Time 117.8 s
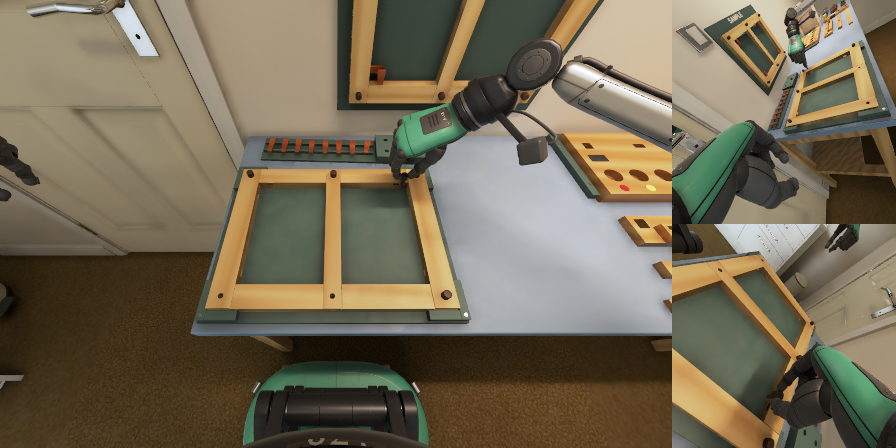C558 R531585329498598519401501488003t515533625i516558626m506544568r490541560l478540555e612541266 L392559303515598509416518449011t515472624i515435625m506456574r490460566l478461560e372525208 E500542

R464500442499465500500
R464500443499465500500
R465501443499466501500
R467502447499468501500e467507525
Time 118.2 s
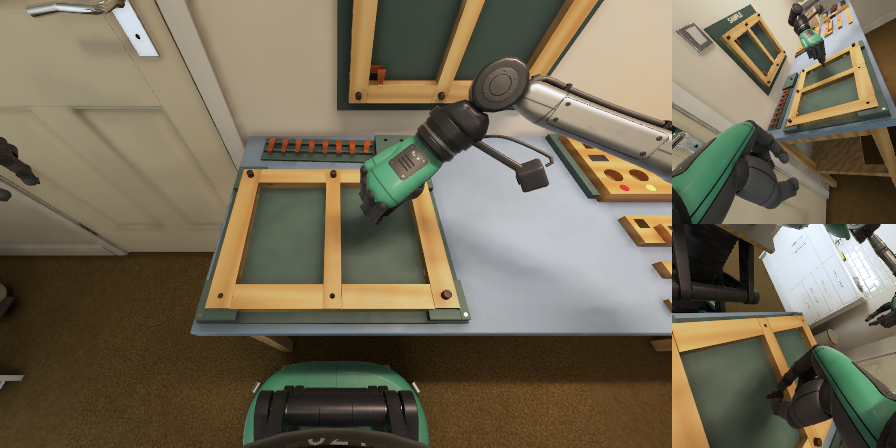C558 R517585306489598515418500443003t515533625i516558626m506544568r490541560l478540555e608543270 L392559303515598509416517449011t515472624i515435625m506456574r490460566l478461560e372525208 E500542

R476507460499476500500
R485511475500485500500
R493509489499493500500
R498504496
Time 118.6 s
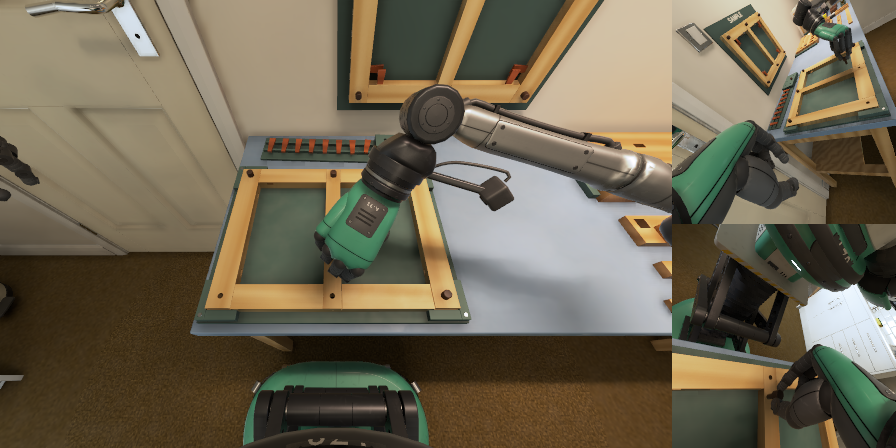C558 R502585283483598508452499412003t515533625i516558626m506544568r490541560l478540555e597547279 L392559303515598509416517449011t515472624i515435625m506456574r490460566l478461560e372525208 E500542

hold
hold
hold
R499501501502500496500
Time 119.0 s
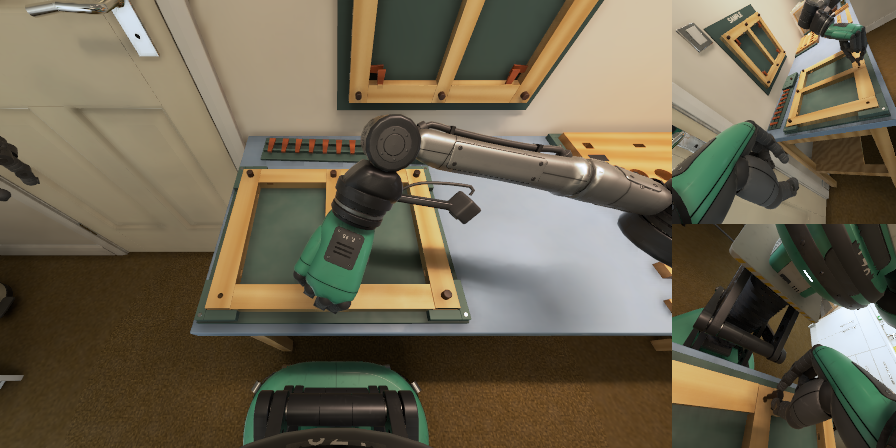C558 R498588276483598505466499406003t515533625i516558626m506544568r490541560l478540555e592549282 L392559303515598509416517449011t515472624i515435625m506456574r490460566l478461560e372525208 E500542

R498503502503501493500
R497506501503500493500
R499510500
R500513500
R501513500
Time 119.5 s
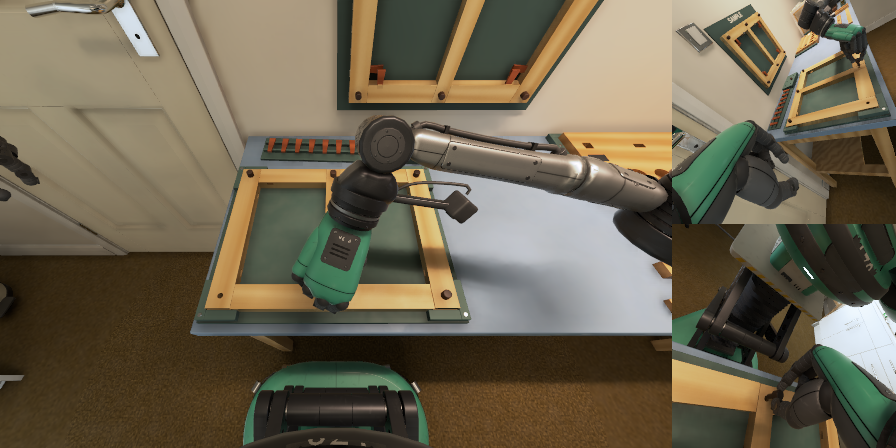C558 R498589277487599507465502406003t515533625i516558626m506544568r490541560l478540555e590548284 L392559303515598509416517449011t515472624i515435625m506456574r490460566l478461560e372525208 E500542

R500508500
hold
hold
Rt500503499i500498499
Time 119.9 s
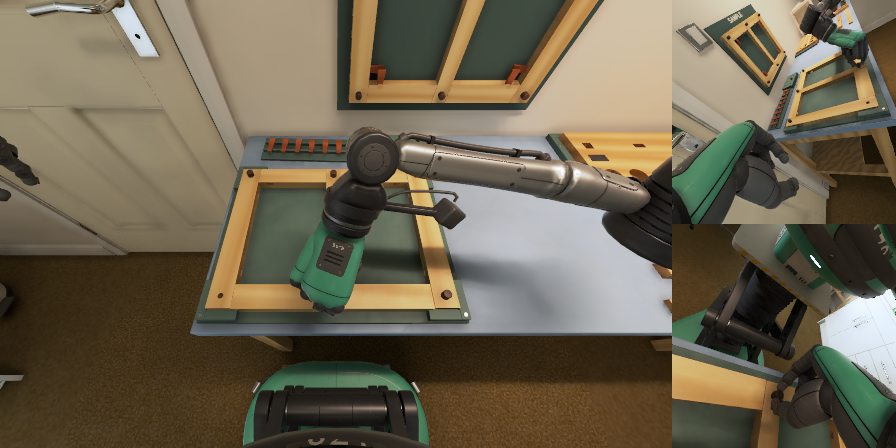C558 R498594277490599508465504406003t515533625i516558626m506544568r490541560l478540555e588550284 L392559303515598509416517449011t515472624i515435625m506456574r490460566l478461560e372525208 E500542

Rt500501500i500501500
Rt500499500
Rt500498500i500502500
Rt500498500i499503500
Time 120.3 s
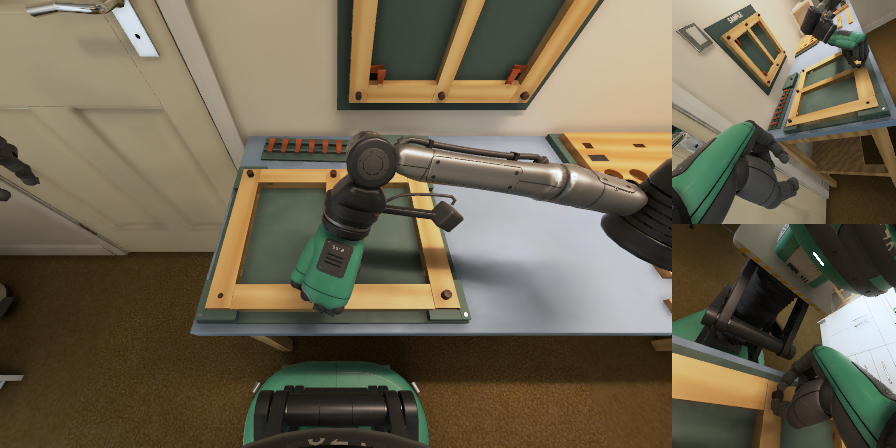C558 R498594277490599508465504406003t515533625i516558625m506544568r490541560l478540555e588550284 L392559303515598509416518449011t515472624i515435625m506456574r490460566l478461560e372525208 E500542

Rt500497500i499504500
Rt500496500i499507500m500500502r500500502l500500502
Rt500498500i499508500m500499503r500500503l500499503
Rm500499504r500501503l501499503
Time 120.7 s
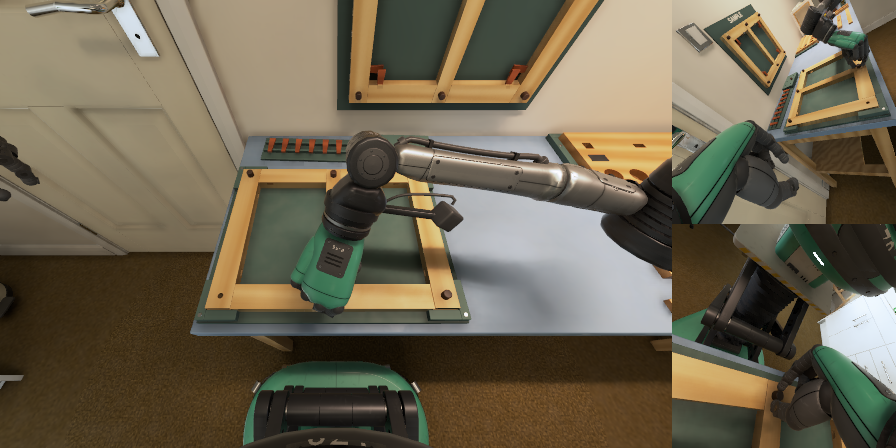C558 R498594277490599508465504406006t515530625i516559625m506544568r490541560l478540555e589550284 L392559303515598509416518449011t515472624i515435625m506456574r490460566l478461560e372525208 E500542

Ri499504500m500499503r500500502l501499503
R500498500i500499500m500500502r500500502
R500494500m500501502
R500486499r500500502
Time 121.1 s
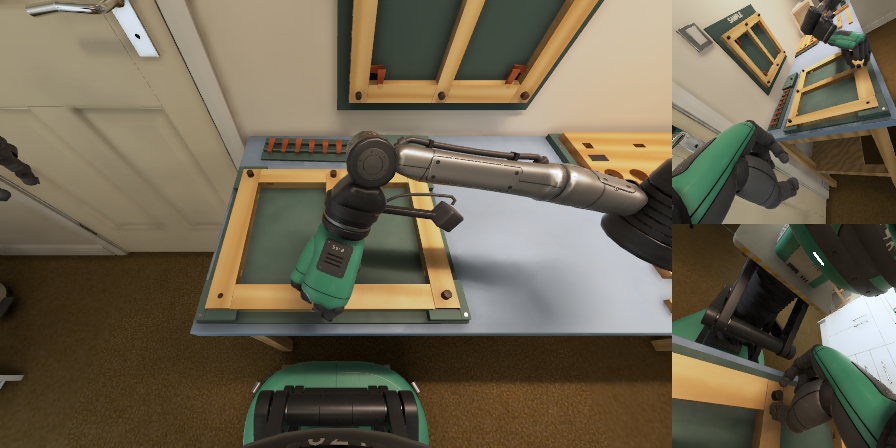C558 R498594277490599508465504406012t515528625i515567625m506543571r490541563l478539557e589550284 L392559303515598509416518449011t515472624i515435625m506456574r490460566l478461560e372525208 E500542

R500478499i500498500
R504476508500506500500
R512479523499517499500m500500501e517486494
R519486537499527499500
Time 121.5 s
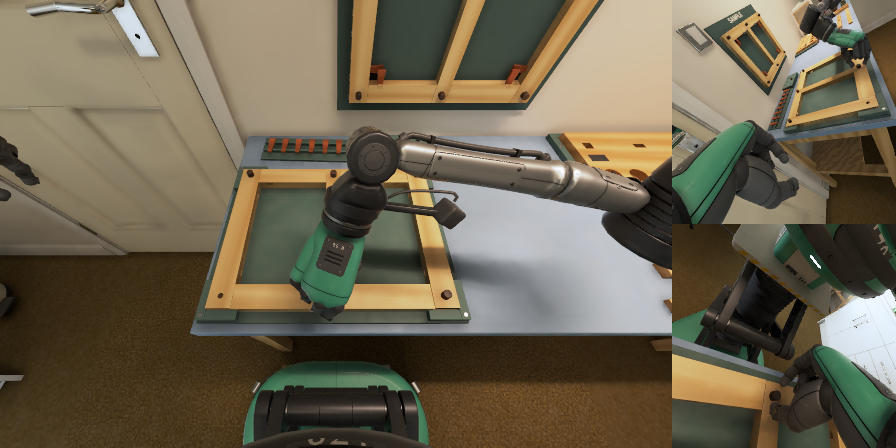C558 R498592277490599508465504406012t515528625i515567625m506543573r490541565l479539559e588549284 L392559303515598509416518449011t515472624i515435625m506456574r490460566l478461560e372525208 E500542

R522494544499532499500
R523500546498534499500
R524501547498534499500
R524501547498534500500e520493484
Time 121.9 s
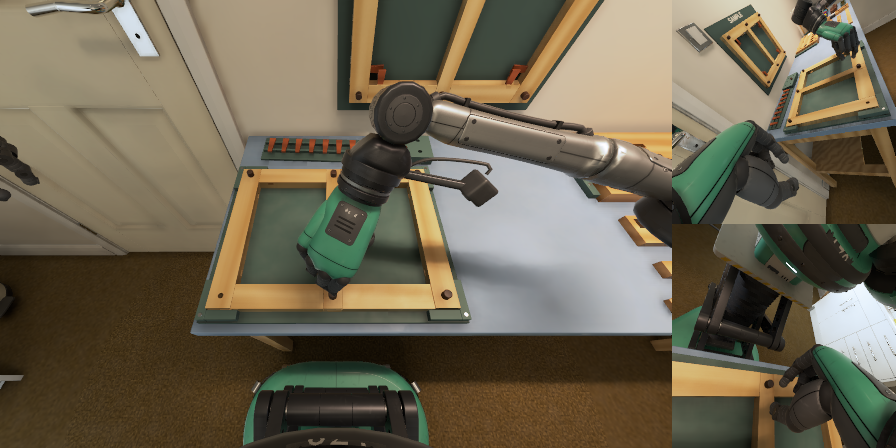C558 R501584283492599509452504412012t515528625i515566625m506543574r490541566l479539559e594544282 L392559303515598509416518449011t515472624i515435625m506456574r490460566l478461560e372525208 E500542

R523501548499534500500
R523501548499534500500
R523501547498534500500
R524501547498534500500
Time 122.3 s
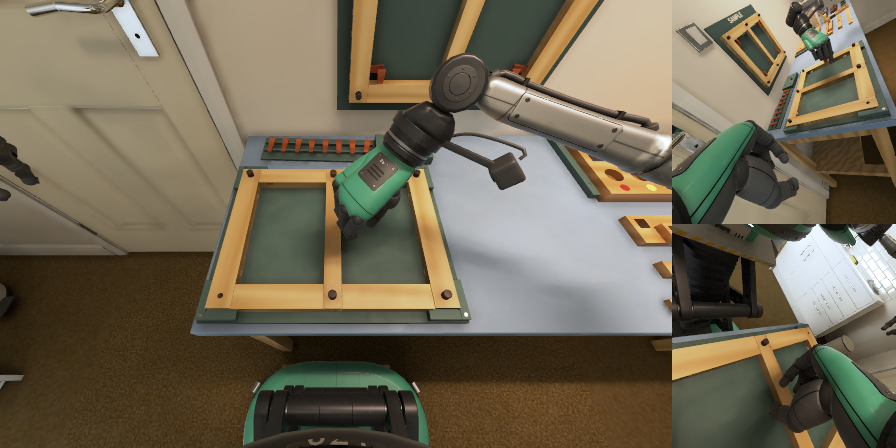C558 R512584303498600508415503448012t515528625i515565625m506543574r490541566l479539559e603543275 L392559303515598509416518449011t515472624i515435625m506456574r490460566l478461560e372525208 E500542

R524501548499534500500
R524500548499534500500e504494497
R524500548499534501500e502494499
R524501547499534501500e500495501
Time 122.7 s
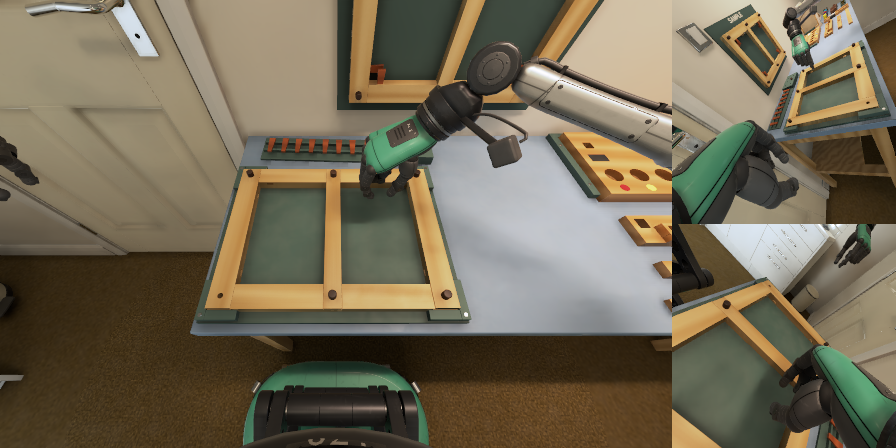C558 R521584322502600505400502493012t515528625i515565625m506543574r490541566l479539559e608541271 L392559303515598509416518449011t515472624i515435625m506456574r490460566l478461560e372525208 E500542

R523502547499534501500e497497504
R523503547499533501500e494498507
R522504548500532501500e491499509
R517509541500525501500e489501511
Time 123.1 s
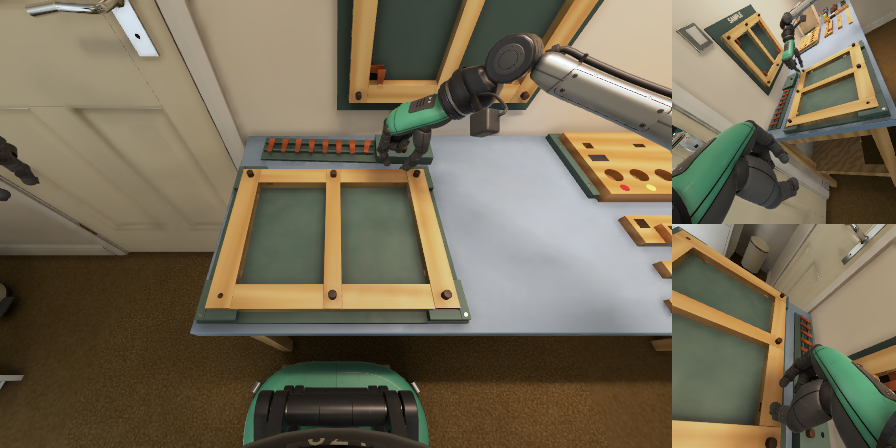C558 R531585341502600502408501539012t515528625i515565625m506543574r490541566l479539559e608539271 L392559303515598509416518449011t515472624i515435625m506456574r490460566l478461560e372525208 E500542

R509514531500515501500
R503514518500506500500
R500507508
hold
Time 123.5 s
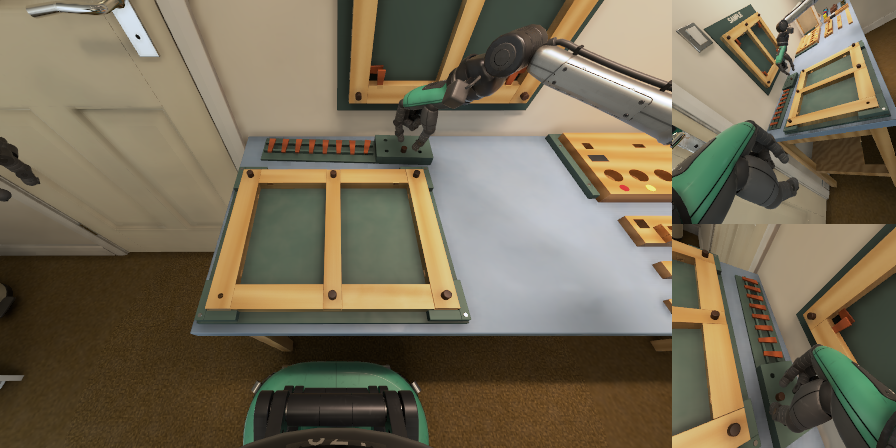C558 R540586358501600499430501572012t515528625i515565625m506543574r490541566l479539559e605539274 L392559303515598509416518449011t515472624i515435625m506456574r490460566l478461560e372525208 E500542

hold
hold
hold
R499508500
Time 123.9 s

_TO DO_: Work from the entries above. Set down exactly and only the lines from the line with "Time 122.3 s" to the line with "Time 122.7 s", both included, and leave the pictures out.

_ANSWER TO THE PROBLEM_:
Time 122.3 s
C558 R512584303498600508415503448012t515528625i515565625m506543574r490541566l479539559e603543275 L392559303515598509416518449011t515472624i515435625m506456574r490460566l478461560e372525208 E500542

R524501548499534500500
R524500548499534500500e504494497
R524500548499534501500e502494499
R524501547499534501500e500495501
Time 122.7 s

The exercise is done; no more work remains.